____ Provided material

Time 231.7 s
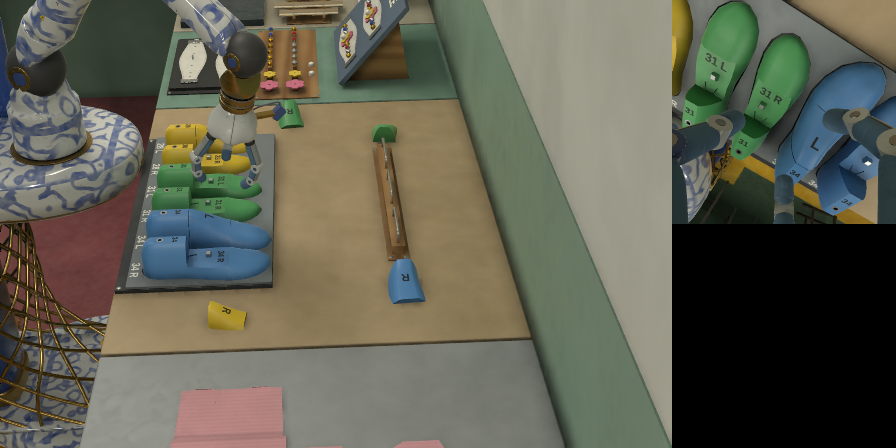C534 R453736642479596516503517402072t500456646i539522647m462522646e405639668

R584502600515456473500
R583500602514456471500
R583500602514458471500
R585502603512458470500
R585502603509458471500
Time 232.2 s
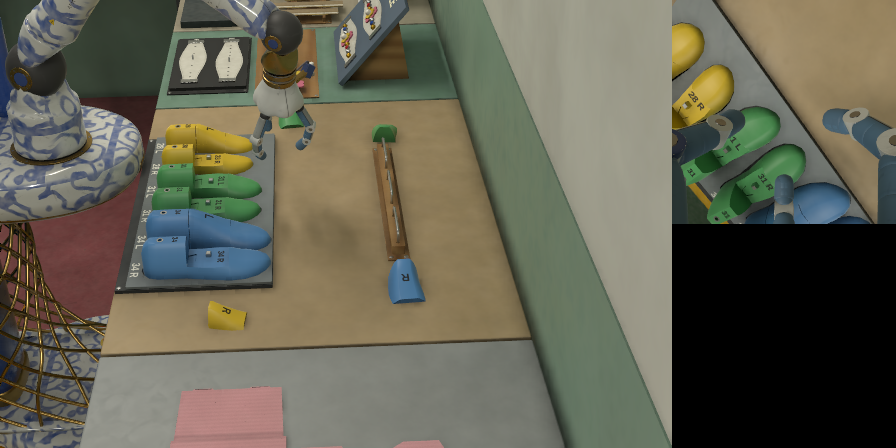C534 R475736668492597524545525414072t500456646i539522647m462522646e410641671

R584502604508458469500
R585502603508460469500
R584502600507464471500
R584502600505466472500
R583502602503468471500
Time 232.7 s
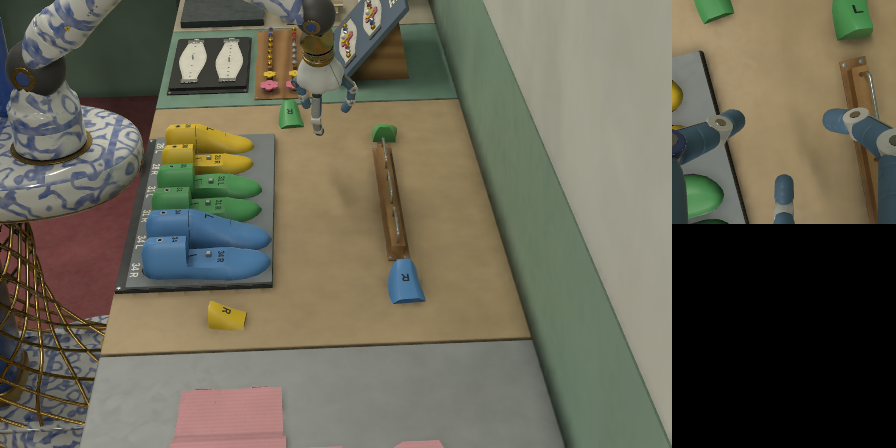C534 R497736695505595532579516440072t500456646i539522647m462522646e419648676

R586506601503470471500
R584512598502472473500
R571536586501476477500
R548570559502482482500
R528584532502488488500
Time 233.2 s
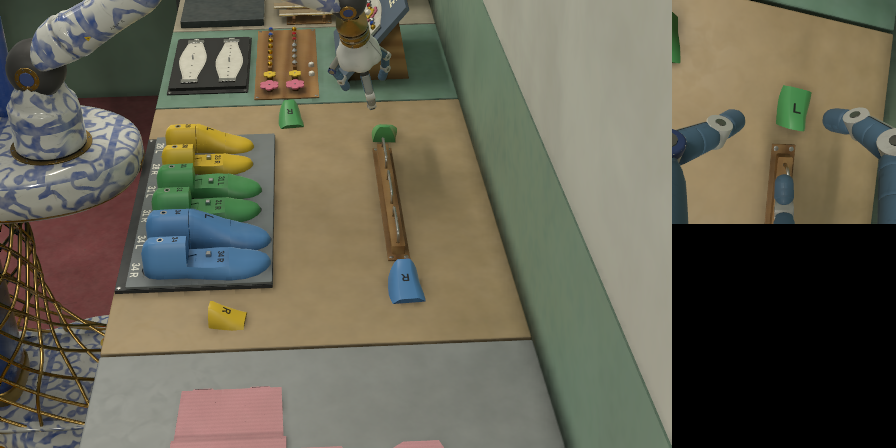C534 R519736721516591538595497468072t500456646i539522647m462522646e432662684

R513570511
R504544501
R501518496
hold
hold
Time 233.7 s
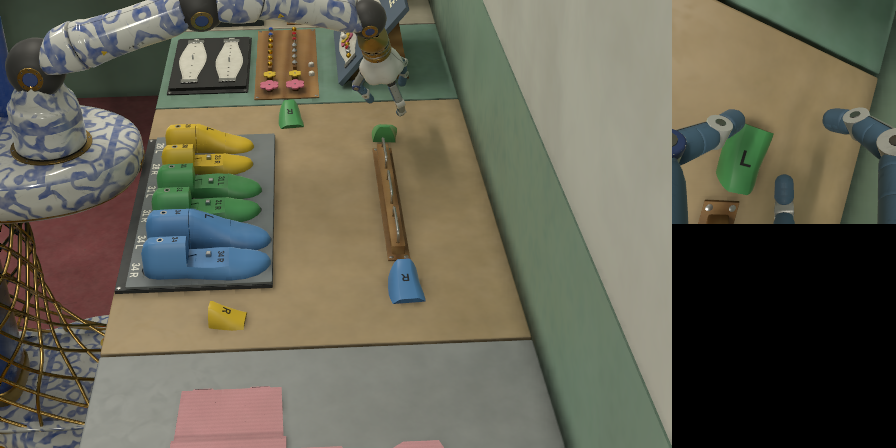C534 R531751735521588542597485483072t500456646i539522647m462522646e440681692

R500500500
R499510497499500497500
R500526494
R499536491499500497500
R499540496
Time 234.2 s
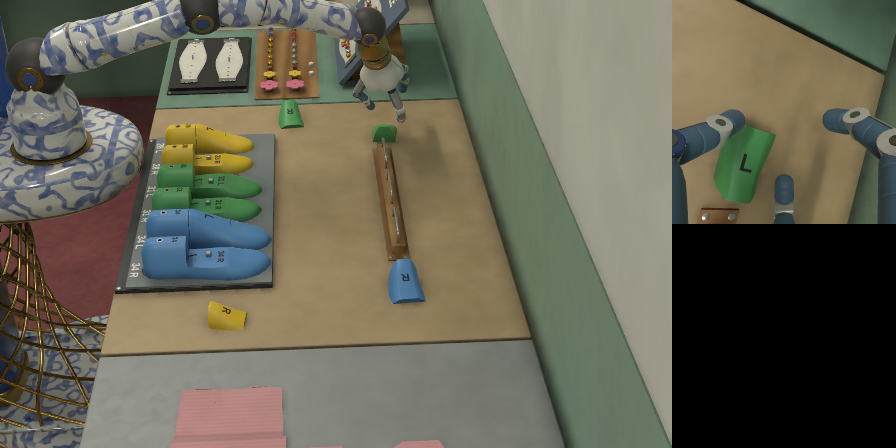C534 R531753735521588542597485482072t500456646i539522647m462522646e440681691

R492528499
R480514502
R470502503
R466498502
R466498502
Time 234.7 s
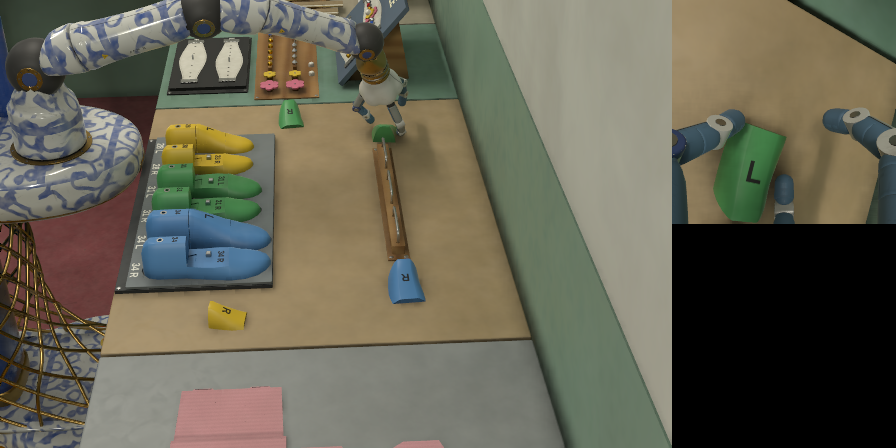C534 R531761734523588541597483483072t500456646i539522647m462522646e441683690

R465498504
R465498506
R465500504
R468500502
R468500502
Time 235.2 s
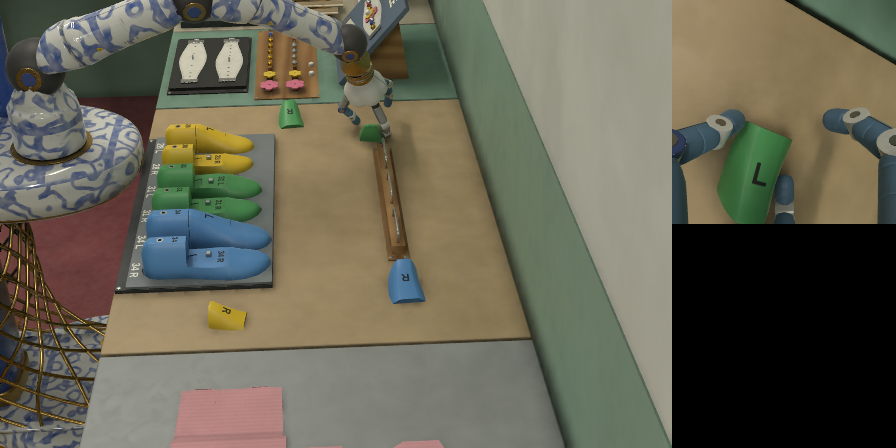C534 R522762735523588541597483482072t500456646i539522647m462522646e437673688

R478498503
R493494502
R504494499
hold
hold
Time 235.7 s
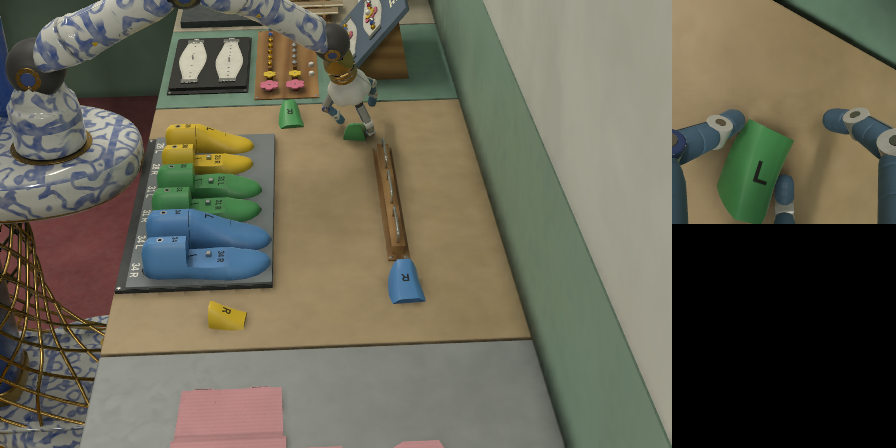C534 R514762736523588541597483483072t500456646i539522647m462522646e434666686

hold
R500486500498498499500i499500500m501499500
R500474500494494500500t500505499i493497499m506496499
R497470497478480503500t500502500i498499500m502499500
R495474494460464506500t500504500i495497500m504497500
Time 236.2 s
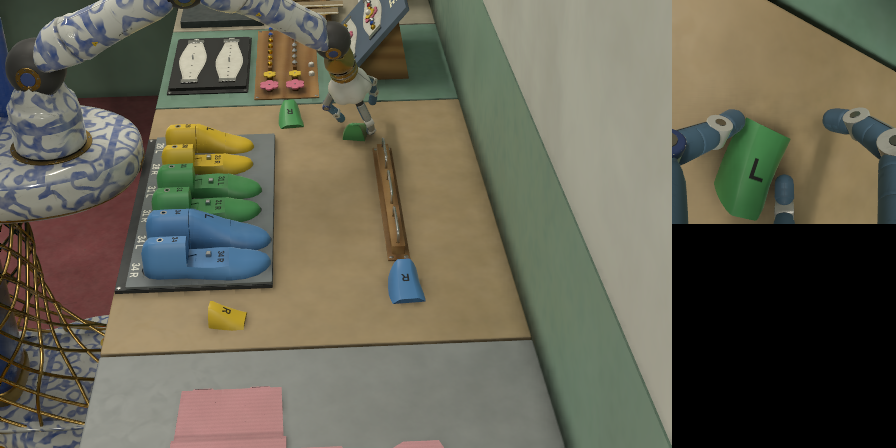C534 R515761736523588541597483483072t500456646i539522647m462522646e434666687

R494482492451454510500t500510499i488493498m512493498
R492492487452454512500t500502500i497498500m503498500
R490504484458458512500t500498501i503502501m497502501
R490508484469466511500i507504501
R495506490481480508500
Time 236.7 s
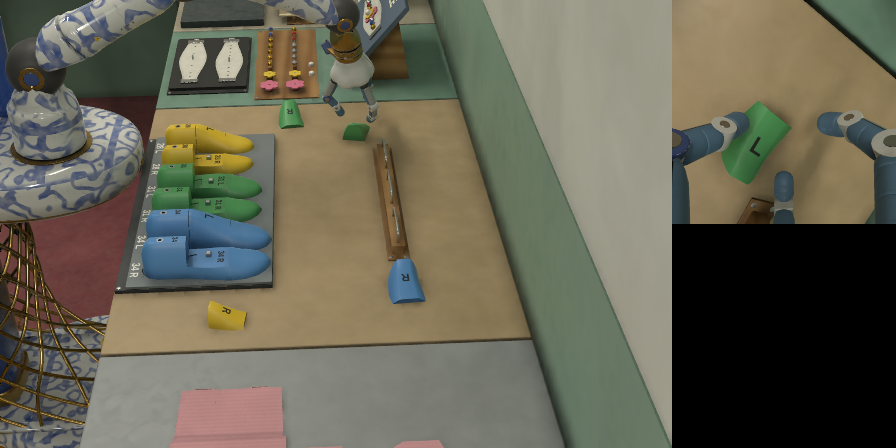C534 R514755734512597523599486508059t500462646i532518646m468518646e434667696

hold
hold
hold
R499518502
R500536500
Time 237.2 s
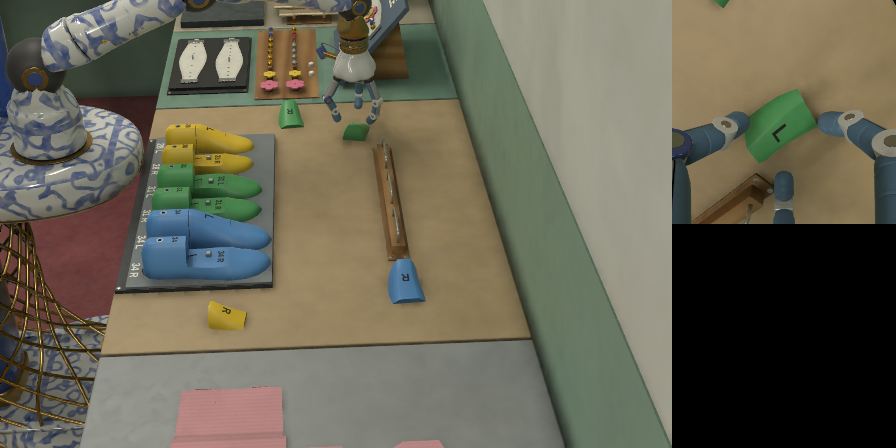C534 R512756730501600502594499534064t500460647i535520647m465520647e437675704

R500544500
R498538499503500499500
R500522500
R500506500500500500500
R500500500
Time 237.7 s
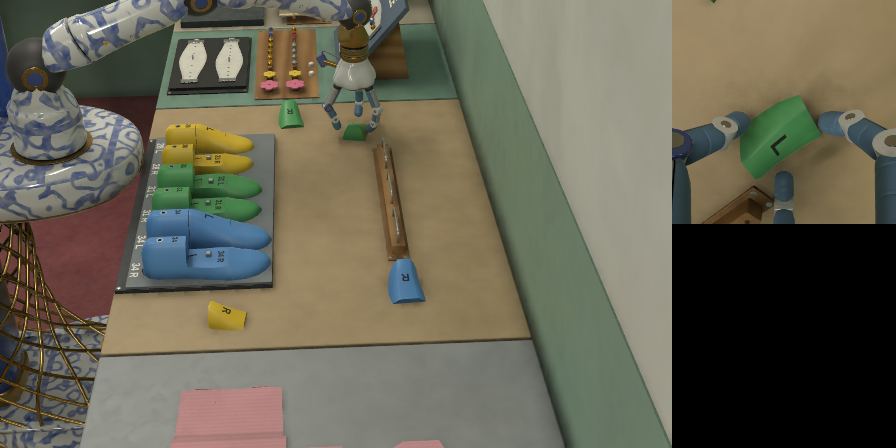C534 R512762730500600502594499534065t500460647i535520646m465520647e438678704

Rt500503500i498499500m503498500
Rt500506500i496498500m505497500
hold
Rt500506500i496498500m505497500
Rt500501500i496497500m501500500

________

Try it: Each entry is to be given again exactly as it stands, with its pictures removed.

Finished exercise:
Time 231.7 s
C534 R453736642479596516503517402072t500456646i539522647m462522646e405639668

R584502600515456473500
R583500602514456471500
R583500602514458471500
R585502603512458470500
R585502603509458471500
Time 232.2 s
C534 R475736668492597524545525414072t500456646i539522647m462522646e410641671

R584502604508458469500
R585502603508460469500
R584502600507464471500
R584502600505466472500
R583502602503468471500
Time 232.7 s
C534 R497736695505595532579516440072t500456646i539522647m462522646e419648676

R586506601503470471500
R584512598502472473500
R571536586501476477500
R548570559502482482500
R528584532502488488500
Time 233.2 s
C534 R519736721516591538595497468072t500456646i539522647m462522646e432662684

R513570511
R504544501
R501518496
hold
hold
Time 233.7 s
C534 R531751735521588542597485483072t500456646i539522647m462522646e440681692

R500500500
R499510497499500497500
R500526494
R499536491499500497500
R499540496
Time 234.2 s
C534 R531753735521588542597485482072t500456646i539522647m462522646e440681691

R492528499
R480514502
R470502503
R466498502
R466498502
Time 234.7 s
C534 R531761734523588541597483483072t500456646i539522647m462522646e441683690

R465498504
R465498506
R465500504
R468500502
R468500502
Time 235.2 s
C534 R522762735523588541597483482072t500456646i539522647m462522646e437673688

R478498503
R493494502
R504494499
hold
hold
Time 235.7 s
C534 R514762736523588541597483483072t500456646i539522647m462522646e434666686

hold
R500486500498498499500i499500500m501499500
R500474500494494500500t500505499i493497499m506496499
R497470497478480503500t500502500i498499500m502499500
R495474494460464506500t500504500i495497500m504497500
Time 236.2 s
C534 R515761736523588541597483483072t500456646i539522647m462522646e434666687

R494482492451454510500t500510499i488493498m512493498
R492492487452454512500t500502500i497498500m503498500
R490504484458458512500t500498501i503502501m497502501
R490508484469466511500i507504501
R495506490481480508500
Time 236.7 s
C534 R514755734512597523599486508059t500462646i532518646m468518646e434667696

hold
hold
hold
R499518502
R500536500
Time 237.2 s
C534 R512756730501600502594499534064t500460647i535520647m465520647e437675704

R500544500
R498538499503500499500
R500522500
R500506500500500500500
R500500500
Time 237.7 s
C534 R512762730500600502594499534065t500460647i535520646m465520647e438678704

Rt500503500i498499500m503498500
Rt500506500i496498500m505497500
hold
Rt500506500i496498500m505497500
Rt500501500i496497500m501500500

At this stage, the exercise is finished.